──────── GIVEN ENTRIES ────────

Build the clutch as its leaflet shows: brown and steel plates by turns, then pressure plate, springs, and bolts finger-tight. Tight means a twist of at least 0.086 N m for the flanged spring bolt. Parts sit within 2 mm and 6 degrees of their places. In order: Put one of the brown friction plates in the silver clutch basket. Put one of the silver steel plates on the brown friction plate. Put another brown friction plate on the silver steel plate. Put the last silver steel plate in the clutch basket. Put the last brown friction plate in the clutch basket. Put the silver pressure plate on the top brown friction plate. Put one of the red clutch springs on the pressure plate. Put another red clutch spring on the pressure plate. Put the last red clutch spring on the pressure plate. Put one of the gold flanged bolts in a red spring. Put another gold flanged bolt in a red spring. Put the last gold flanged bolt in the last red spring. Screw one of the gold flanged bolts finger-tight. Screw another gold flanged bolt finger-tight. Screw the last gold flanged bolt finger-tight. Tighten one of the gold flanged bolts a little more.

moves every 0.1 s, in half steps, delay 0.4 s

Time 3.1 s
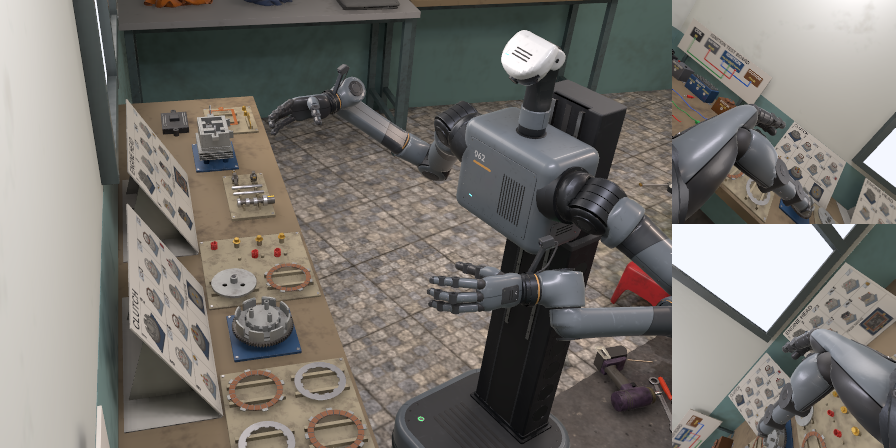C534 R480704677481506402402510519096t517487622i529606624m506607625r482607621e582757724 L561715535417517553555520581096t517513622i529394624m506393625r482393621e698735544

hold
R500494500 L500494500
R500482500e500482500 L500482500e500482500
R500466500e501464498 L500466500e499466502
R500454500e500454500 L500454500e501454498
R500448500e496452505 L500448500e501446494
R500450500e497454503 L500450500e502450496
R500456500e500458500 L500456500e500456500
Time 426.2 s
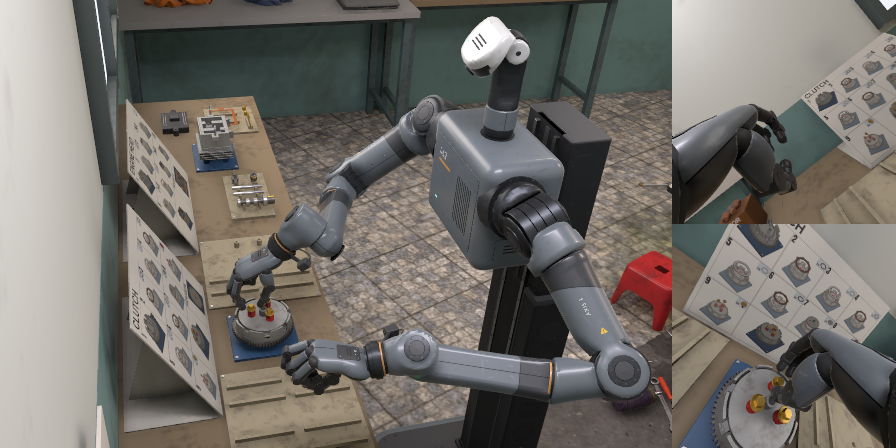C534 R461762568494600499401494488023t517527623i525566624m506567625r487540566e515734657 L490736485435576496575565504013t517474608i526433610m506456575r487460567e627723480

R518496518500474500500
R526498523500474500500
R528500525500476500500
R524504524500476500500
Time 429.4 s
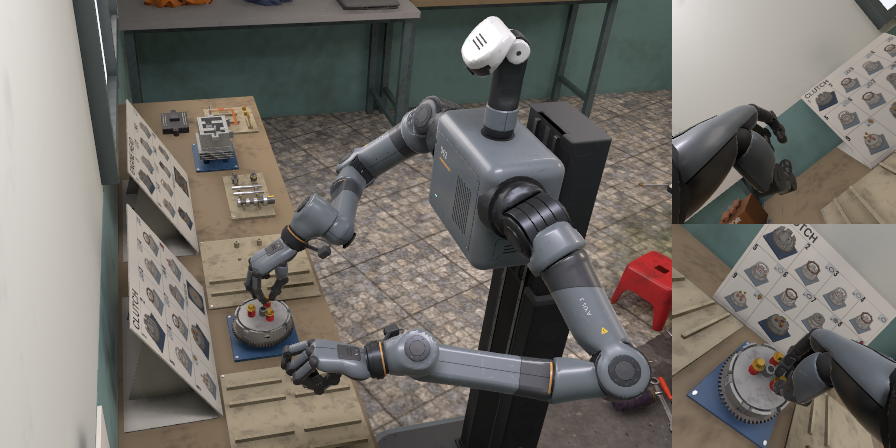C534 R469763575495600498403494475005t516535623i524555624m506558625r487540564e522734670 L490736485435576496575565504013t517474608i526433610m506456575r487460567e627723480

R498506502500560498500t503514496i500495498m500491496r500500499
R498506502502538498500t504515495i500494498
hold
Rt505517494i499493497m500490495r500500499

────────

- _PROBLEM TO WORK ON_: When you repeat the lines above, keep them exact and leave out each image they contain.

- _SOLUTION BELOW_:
Build the clutch as its leaflet shows: brown and steel plates by turns, then pressure plate, springs, and bolts finger-tight. Tight means a twist of at least 0.086 N m for the flanged spring bolt. Parts sit within 2 mm and 6 degrees of their places. In order: Put one of the brown friction plates in the silver clutch basket. Put one of the silver steel plates on the brown friction plate. Put another brown friction plate on the silver steel plate. Put the last silver steel plate in the clutch basket. Put the last brown friction plate in the clutch basket. Put the silver pressure plate on the top brown friction plate. Put one of the red clutch springs on the pressure plate. Put another red clutch spring on the pressure plate. Put the last red clutch spring on the pressure plate. Put one of the gold flanged bolts in a red spring. Put another gold flanged bolt in a red spring. Put the last gold flanged bolt in the last red spring. Screw one of the gold flanged bolts finger-tight. Screw another gold flanged bolt finger-tight. Screw the last gold flanged bolt finger-tight. Tighten one of the gold flanged bolts a little more.

moves every 0.1 s, in half steps, delay 0.4 s

Time 3.1 s
C534 R480704677481506402402510519096t517487622i529606624m506607625r482607621e582757724 L561715535417517553555520581096t517513622i529394624m506393625r482393621e698735544

hold
R500494500 L500494500
R500482500e500482500 L500482500e500482500
R500466500e501464498 L500466500e499466502
R500454500e500454500 L500454500e501454498
R500448500e496452505 L500448500e501446494
R500450500e497454503 L500450500e502450496
R500456500e500458500 L500456500e500456500
Time 426.2 s
C534 R461762568494600499401494488023t517527623i525566624m506567625r487540566e515734657 L490736485435576496575565504013t517474608i526433610m506456575r487460567e627723480

R518496518500474500500
R526498523500474500500
R528500525500476500500
R524504524500476500500
Time 429.4 s
C534 R469763575495600498403494475005t516535623i524555624m506558625r487540564e522734670 L490736485435576496575565504013t517474608i526433610m506456575r487460567e627723480

R498506502500560498500t503514496i500495498m500491496r500500499
R498506502502538498500t504515495i500494498
hold
Rt505517494i499493497m500490495r500500499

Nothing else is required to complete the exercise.